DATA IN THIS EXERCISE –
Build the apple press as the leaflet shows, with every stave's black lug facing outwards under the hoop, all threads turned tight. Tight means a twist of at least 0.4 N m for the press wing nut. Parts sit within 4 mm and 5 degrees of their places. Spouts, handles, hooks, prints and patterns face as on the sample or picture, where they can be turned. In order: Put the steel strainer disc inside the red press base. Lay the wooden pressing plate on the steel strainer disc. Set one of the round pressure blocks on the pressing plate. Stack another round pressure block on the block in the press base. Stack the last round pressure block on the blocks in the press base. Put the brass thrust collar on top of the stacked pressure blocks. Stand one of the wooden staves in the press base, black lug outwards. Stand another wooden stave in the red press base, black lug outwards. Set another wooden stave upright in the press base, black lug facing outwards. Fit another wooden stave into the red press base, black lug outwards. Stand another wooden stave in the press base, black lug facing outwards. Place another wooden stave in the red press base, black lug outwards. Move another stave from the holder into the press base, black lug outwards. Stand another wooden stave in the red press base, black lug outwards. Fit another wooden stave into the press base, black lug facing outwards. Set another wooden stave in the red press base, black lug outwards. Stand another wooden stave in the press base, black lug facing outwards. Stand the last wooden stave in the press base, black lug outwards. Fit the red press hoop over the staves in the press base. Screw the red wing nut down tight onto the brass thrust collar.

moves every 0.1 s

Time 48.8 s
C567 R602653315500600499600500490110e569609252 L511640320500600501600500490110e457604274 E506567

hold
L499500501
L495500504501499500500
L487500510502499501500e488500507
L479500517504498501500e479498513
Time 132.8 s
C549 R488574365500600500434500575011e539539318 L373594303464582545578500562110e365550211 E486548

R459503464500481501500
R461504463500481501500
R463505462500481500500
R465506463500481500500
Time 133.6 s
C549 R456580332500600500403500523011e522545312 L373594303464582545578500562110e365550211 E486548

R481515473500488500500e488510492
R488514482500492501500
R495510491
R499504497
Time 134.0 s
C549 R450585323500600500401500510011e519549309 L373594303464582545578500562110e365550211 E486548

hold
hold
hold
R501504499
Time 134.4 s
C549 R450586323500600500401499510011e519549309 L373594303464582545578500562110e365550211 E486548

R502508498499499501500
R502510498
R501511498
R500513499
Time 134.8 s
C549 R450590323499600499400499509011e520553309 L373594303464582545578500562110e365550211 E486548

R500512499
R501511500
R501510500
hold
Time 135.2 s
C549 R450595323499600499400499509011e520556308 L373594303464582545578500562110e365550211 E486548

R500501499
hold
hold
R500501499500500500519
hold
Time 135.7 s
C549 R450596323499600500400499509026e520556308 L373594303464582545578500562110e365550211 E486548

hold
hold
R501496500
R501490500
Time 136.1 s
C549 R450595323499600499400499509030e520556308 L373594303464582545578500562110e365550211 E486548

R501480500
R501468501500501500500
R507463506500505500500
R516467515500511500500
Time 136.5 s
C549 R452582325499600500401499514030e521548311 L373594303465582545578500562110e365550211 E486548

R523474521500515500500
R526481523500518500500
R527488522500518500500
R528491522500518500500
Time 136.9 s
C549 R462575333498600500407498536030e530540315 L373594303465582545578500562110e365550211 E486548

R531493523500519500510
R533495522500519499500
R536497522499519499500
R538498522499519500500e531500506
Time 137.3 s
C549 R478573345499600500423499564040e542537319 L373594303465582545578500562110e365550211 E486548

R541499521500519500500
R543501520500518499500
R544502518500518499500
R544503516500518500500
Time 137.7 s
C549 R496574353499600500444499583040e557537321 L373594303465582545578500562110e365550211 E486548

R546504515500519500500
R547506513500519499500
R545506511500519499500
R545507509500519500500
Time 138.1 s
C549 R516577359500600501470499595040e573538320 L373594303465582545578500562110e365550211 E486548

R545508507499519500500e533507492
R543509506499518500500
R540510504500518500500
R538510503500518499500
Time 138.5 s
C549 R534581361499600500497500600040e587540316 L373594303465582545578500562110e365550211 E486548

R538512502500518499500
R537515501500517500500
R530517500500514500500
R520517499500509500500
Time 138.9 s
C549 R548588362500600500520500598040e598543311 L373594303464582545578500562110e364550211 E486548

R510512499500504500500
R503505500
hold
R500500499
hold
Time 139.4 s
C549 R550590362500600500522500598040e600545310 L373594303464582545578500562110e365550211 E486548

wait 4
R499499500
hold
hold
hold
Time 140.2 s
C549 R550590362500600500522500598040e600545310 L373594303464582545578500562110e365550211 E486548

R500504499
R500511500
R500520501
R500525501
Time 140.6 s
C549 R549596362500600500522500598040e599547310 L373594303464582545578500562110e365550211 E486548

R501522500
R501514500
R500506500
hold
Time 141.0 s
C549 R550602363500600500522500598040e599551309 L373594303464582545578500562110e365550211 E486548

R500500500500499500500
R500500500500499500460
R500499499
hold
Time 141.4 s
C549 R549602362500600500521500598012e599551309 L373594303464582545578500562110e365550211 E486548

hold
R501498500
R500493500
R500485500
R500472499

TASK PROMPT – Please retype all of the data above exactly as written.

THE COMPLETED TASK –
Build the apple press as the leaflet shows, with every stave's black lug facing outwards under the hoop, all threads turned tight. Tight means a twist of at least 0.4 N m for the press wing nut. Parts sit within 4 mm and 5 degrees of their places. Spouts, handles, hooks, prints and patterns face as on the sample or picture, where they can be turned. In order: Put the steel strainer disc inside the red press base. Lay the wooden pressing plate on the steel strainer disc. Set one of the round pressure blocks on the pressing plate. Stack another round pressure block on the block in the press base. Stack the last round pressure block on the blocks in the press base. Put the brass thrust collar on top of the stacked pressure blocks. Stand one of the wooden staves in the press base, black lug outwards. Stand another wooden stave in the red press base, black lug outwards. Set another wooden stave upright in the press base, black lug facing outwards. Fit another wooden stave into the red press base, black lug outwards. Stand another wooden stave in the press base, black lug facing outwards. Place another wooden stave in the red press base, black lug outwards. Move another stave from the holder into the press base, black lug outwards. Stand another wooden stave in the red press base, black lug outwards. Fit another wooden stave into the press base, black lug facing outwards. Set another wooden stave in the red press base, black lug outwards. Stand another wooden stave in the press base, black lug facing outwards. Stand the last wooden stave in the press base, black lug outwards. Fit the red press hoop over the staves in the press base. Screw the red wing nut down tight onto the brass thrust collar.

moves every 0.1 s

Time 48.8 s
C567 R602653315500600499600500490110e569609252 L511640320500600501600500490110e457604274 E506567

hold
L499500501
L495500504501499500500
L487500510502499501500e488500507
L479500517504498501500e479498513
Time 132.8 s
C549 R488574365500600500434500575011e539539318 L373594303464582545578500562110e365550211 E486548

R459503464500481501500
R461504463500481501500
R463505462500481500500
R465506463500481500500
Time 133.6 s
C549 R456580332500600500403500523011e522545312 L373594303464582545578500562110e365550211 E486548

R481515473500488500500e488510492
R488514482500492501500
R495510491
R499504497
Time 134.0 s
C549 R450585323500600500401500510011e519549309 L373594303464582545578500562110e365550211 E486548

hold
hold
hold
R501504499
Time 134.4 s
C549 R450586323500600500401499510011e519549309 L373594303464582545578500562110e365550211 E486548

R502508498499499501500
R502510498
R501511498
R500513499
Time 134.8 s
C549 R450590323499600499400499509011e520553309 L373594303464582545578500562110e365550211 E486548

R500512499
R501511500
R501510500
hold
Time 135.2 s
C549 R450595323499600499400499509011e520556308 L373594303464582545578500562110e365550211 E486548

R500501499
hold
hold
R500501499500500500519
hold
Time 135.7 s
C549 R450596323499600500400499509026e520556308 L373594303464582545578500562110e365550211 E486548

hold
hold
R501496500
R501490500
Time 136.1 s
C549 R450595323499600499400499509030e520556308 L373594303464582545578500562110e365550211 E486548

R501480500
R501468501500501500500
R507463506500505500500
R516467515500511500500
Time 136.5 s
C549 R452582325499600500401499514030e521548311 L373594303465582545578500562110e365550211 E486548

R523474521500515500500
R526481523500518500500
R527488522500518500500
R528491522500518500500
Time 136.9 s
C549 R462575333498600500407498536030e530540315 L373594303465582545578500562110e365550211 E486548

R531493523500519500510
R533495522500519499500
R536497522499519499500
R538498522499519500500e531500506
Time 137.3 s
C549 R478573345499600500423499564040e542537319 L373594303465582545578500562110e365550211 E486548

R541499521500519500500
R543501520500518499500
R544502518500518499500
R544503516500518500500
Time 137.7 s
C549 R496574353499600500444499583040e557537321 L373594303465582545578500562110e365550211 E486548

R546504515500519500500
R547506513500519499500
R545506511500519499500
R545507509500519500500
Time 138.1 s
C549 R516577359500600501470499595040e573538320 L373594303465582545578500562110e365550211 E486548

R545508507499519500500e533507492
R543509506499518500500
R540510504500518500500
R538510503500518499500
Time 138.5 s
C549 R534581361499600500497500600040e587540316 L373594303465582545578500562110e365550211 E486548

R538512502500518499500
R537515501500517500500
R530517500500514500500
R520517499500509500500
Time 138.9 s
C549 R548588362500600500520500598040e598543311 L373594303464582545578500562110e364550211 E486548

R510512499500504500500
R503505500
hold
R500500499
hold
Time 139.4 s
C549 R550590362500600500522500598040e600545310 L373594303464582545578500562110e365550211 E486548

wait 4
R499499500
hold
hold
hold
Time 140.2 s
C549 R550590362500600500522500598040e600545310 L373594303464582545578500562110e365550211 E486548

R500504499
R500511500
R500520501
R500525501
Time 140.6 s
C549 R549596362500600500522500598040e599547310 L373594303464582545578500562110e365550211 E486548

R501522500
R501514500
R500506500
hold
Time 141.0 s
C549 R550602363500600500522500598040e599551309 L373594303464582545578500562110e365550211 E486548

R500500500500499500500
R500500500500499500460
R500499499
hold
Time 141.4 s
C549 R549602362500600500521500598012e599551309 L373594303464582545578500562110e365550211 E486548

hold
R501498500
R500493500
R500485500
R500472499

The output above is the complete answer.